Company at a glance: Colfax Corporation (CFX)

Sector, industry: Industrials, Specialty Industrial Machinery

Market Cap: 2.10 billions

Revenues TTM: 4.00 billions

Colfax Corporation operates as a diversified technology company worldwide. The company operates in two segments, Fabrication Technology and Medical Technology. The Fabrication Technology segment formulates, develops, manufactures, and supplies consumable products and equipment for use in cutting, joining, and automated welding, as well as gas control equipment. It also provides welding consumables comprising electrodes, cored and solid wires, and fluxes using a range of specialty and other materials; and cutting consumables, such as electrodes, nozzles, and shields and tips. This segment sells its products through independent distributors and direct sales to the general industry, construction, infrastructure, transportation, energy, renewable energy, and medical and life sciences markets principally under the ESAB brand. The Medical Technology segment develops, manufactures, and distributes medical device products used by orthopedic specialists, surgeons, primary care physicians, pain management specialists, physical therapists, podiatrists, chiropractors, athletic trainers, and other healthcare professionals to treat patients with musculoskeletal conditions resulting from degenerative diseases, deformities, traumatic events, and sports related injuries.
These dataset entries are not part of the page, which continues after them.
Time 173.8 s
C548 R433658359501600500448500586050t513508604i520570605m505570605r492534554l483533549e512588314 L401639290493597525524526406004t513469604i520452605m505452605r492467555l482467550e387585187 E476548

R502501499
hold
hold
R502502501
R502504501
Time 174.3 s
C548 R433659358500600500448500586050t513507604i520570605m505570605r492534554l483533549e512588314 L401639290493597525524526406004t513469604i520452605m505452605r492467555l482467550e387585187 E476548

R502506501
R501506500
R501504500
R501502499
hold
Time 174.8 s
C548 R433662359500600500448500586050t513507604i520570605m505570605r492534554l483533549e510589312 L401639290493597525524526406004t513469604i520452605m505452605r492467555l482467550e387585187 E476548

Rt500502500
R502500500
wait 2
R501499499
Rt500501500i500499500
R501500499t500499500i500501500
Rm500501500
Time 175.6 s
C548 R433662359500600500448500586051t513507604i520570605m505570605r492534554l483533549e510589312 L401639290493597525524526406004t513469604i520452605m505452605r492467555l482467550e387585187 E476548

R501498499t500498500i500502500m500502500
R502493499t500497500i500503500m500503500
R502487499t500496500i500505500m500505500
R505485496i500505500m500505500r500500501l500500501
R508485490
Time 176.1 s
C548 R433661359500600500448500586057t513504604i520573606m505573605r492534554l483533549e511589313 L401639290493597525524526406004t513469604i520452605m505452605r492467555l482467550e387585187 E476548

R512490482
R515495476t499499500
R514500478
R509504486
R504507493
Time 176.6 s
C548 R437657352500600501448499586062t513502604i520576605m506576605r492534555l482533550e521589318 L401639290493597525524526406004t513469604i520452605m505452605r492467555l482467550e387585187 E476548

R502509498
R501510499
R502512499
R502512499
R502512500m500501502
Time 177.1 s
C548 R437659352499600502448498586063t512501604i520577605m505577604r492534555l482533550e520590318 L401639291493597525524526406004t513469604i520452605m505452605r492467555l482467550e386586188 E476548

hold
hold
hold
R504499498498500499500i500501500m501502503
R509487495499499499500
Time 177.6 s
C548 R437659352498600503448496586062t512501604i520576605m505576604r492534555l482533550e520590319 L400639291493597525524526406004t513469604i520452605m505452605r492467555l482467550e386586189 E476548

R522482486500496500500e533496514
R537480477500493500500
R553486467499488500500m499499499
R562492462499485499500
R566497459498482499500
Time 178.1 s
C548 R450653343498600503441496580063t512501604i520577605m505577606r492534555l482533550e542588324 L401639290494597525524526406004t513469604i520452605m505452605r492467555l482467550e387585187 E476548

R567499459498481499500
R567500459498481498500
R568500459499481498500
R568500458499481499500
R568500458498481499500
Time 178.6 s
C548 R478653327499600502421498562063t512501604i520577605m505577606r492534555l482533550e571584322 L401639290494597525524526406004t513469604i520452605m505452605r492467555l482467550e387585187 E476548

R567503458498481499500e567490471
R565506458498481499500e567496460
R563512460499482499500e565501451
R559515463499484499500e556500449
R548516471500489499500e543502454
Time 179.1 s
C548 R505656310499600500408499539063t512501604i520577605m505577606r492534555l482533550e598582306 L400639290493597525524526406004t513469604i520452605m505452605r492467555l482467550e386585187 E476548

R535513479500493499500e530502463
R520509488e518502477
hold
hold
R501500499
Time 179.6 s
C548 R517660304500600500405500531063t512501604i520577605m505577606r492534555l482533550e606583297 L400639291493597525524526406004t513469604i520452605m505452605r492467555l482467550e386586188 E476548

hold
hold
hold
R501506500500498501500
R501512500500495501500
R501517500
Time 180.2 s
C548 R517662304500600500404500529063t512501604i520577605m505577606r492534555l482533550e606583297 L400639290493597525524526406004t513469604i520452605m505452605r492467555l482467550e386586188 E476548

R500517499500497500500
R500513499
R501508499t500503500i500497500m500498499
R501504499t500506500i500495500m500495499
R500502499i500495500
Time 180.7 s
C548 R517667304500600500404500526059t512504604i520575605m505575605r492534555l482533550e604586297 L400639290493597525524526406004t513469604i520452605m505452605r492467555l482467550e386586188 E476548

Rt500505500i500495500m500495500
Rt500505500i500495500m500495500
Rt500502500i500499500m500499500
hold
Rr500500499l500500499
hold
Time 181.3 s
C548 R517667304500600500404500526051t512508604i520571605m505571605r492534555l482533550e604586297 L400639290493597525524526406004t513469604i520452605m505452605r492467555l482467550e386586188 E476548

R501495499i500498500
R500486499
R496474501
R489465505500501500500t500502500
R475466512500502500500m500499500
It offers rigid and soft orthopedic bracings, hot and cold therapy products, bone growth stimulators, vascular therapy systems and compression garments, therapeutic shoes and inserts, electrical stimulators used for pain management, and physical therapy products; and a suite of reconstructive joint products for the hip, knee, shoulder, elbow, foot, ankle, and finger. This segment sells its products through independent distributors, such as healthcare professionals, consumer retail stores, and pharmacies; and directly under the DJO brand. Colfax Corporation was founded in 1860 and is headquartered in Wilmington, Delaware.

Awarener score: 4.9

Conclusion

The higher the Awarener score, the more bang you get for the buck. It measures how much genuine funds the company generates for the stock price paid (Average), the business stability (Modest) and growth (Modest), and the company's inclination to return cash to the stockholders (Very poor).